New York City is denying aid to randomly selected applicants as part of an experiment to determine the effectiveness of a housing aid program. Someone, who deserves our thanks, has dared to try to answer the question of whether the millions spent make a difference. You can imagine how this is working out.
“They should immediately stop this experiment,” said the Manhattan borough president, Scott M. Stringer. “The city shouldn’t be making guinea pigs out of its most vulnerable.”
What if it turns out that those denied aid end-up, through what ever means, providing for their housing needs without assistance? What if they don’t? You can see that this is a sticky wicket – these are real people in a bind and we have no idea if the money we give them makes a difference. For sure it does in the absolute near term, but what if it would have worked out otherwise. Without an experiment one can’t even measure . Let’s let Jim explain.
Another way of putting the problem is that we have no reliable way to measure counterfactuals—that is, to know what would have happened had we not executed some policy—because so many other factors influence the outcome. . .
The missing ingredient is controlled experimentation, which is what allows science positively to settle certain kinds of debates.
Science figured this out a long time ago. Galileo dropped the two unequally weighted balls to prove that all objects fall at the same rate in a controlled environment (the vacuum).
Now the trend toward scientific marketing is in full swing. Effective marketers look for statistical associations among their customers and run controlled experiments.
“Not running a control group is one of the things that you can lose your job for at Harrah’s” – Harrah’s CEO in a Stanford Business School case study
It turns out that conducting controlled experiments leads to increased profitability. And where there is profit, business is responsive. Companies are increasingly finding and utilizing statistical techniques and the scientific method to drive growth.
By 2000, Capital One was reportedly running more than 60,000 tests per year. And by 2009, it had gone from an idea in a conference room to a public corporation worth $35 billion.
But a word of caution, many marketers trumpet their findings and pimp certainty well beyond the ambiguity found in their results – because the uncertainty has been painted over.
Run enough tests, and you can find predictive rules that are sufficiently nuanced to be of practical use in the very complex environment of real-world human decision-making.

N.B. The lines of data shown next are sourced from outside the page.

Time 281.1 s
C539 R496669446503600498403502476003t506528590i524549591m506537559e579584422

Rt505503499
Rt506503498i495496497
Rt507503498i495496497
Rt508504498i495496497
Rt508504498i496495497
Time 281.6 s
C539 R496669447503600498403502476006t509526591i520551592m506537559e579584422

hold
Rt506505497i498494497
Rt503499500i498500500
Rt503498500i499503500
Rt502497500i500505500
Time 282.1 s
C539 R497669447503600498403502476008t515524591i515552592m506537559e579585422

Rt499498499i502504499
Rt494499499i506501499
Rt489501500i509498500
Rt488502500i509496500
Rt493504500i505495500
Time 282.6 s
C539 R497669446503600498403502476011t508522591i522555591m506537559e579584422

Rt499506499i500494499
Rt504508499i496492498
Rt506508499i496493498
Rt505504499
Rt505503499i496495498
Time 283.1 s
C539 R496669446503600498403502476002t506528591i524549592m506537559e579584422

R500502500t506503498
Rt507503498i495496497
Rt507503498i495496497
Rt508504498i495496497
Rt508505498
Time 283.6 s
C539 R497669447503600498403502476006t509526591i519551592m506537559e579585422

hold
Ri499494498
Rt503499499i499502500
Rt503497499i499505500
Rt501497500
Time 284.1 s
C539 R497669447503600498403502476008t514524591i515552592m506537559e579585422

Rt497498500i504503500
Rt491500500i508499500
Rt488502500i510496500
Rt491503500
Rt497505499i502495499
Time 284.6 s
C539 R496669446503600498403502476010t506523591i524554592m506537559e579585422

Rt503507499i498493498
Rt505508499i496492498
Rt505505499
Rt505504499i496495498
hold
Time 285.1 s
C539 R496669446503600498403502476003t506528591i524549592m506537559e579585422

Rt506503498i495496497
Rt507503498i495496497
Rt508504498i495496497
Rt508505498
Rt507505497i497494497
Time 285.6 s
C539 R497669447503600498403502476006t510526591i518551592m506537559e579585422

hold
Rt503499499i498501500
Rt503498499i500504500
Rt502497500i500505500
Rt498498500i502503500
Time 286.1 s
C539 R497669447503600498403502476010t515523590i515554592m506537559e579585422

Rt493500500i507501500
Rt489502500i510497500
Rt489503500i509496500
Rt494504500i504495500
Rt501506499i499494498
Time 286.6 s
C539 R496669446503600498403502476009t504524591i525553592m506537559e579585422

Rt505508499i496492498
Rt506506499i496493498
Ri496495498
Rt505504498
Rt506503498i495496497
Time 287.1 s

But social science does not have the same clear production function as most commercial questions and suffers from extremely high causal densities (a ball hit by a bat has one cause, the effect of a crime rehabilitation program has high causal densities). From these limitations Jim outlines three conclusions, all of which – even if you don’t read his article – should be remembered.
First, few programs can be shown to work in properly randomized and replicated trials.
So guard against the anchoring mechanism of beliefs by being initially skeptical of all studies.
Second, within this universe of programs that are far more likely to fail than succeed, programs that try to change people are even more likely to fail than those that try to change incentives.
So understand which is being advocated by the program in question.
And third, there is no magic. Those rare programs that do work usually lead to improvements that are quite modest, compared with the size of the problems they are meant to address or the dreams of advocates.
To my business friends – “modest gains” will get you a promotion. To my social science friends – “modest gains” may get your funding cut in favor of someone else’s newly recycled dream. But I urge you on.